Ну он, конечно, посмеялся, поскольку был пьян, да и что ему оставалось? Заплакать на глазах у дружков? Нет, конечно. Но в душе перепугался до смерти, и с тех пор в самолет ни ногой. Все летают, а он один — то на поезде, то на пароходе, то на машине. Когда как, в общем. А главное, что самолетов избегал любых: от модельных до музейных. Пришел он как-то в гости к друзьям в новую квартиру. Те ему всё показывают, рассказывают. Дошло дело до детской комнаты. А она тем интересна, что там не четыре угла, а вроде как пять. Он и спрашивает, а почему пять углов-то. А они ему говорят, что вот так архитектором задумано было. А главное, добавляют со смехом, что сын их шестилетний называет комнату из-за этого лишнего угла самолетом. Наш герой, как услышал это, чуть не умер от страха. Вылетел оттуда пулей. Причем на пороге споткнулся о порог и разбил большой палец ноги. Так сильно разбил, что ноготь напополам треснул, а сам палец сгибаться перестал. Однако назвать это сильным увечьем он не мог и потому по-прежнему считал, что мрачное пророчество ждет своего часа. А спустя пару месяцев разбилась в автокатастрофе его жена. А еще через полгода сына в армии деды до смерти зачморили. И остался наш герой без семьи, зато с пророчеством насчет самолетов. И так ему тошно стало, так невыносимо ждать еще какой-то беды, когда и так вся жизнь — сплошная беда, что он назло пошел в парк аттракционов, где его приятель служил. Нарезался до поросячьего визга, залез в аттракционный самолет и попросил приятеля прокатить его — будь что будет. Ну и в полете карабин на поясе расстегнулся, потому что наш герой по пьяной лавочке его не до конца защелкнул. И, в общем, наш герой выпал. При падении зацепился ногой за механизм, и ее оторвало на фиг. Вот и все.

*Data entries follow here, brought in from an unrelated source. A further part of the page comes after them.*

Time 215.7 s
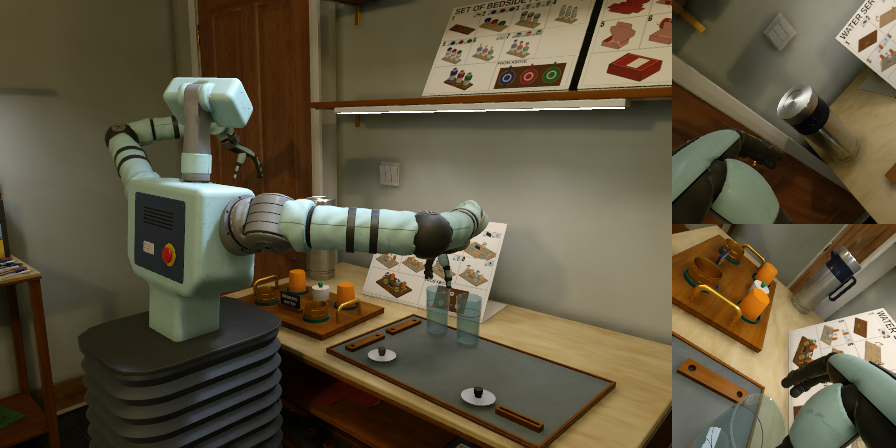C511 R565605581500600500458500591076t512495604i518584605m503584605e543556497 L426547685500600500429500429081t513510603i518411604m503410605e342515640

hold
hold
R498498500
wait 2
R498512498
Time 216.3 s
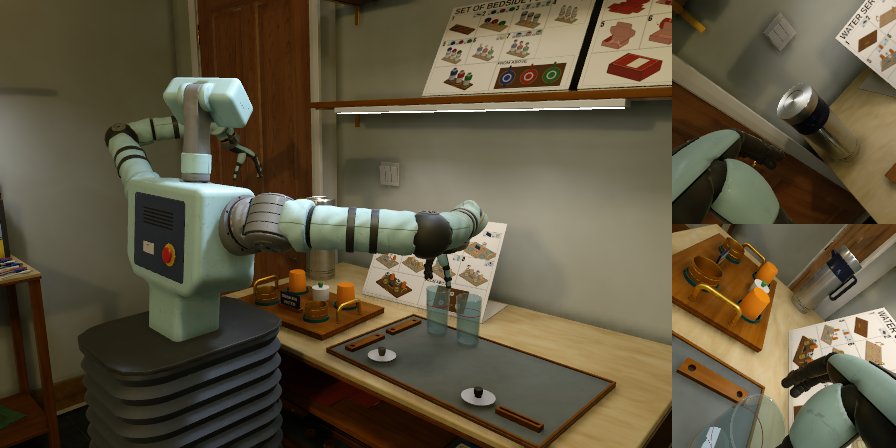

Глебов слушал историю с возрастающим интересом, поскольку вначале не верил, что попутчик может рассказать что-то дельное. Главным же потрясением для Егора оказалось полное отсутствие какой-либо морали или хотя бы внятной идеи рассказа об одноногом бухгалтере. Можно было бы сказать, что пророчество все-таки сбылось, но, с другой-то стороны, сбылось как-то странно, ибо герой сам его и спровоцировал. Кроме того, ужас пророчества просто мерк по сравнению с остальными трагедиями в семье героя, так что можно было бы сказать, что он зря его боялся. И вообще все было как-то непонятно.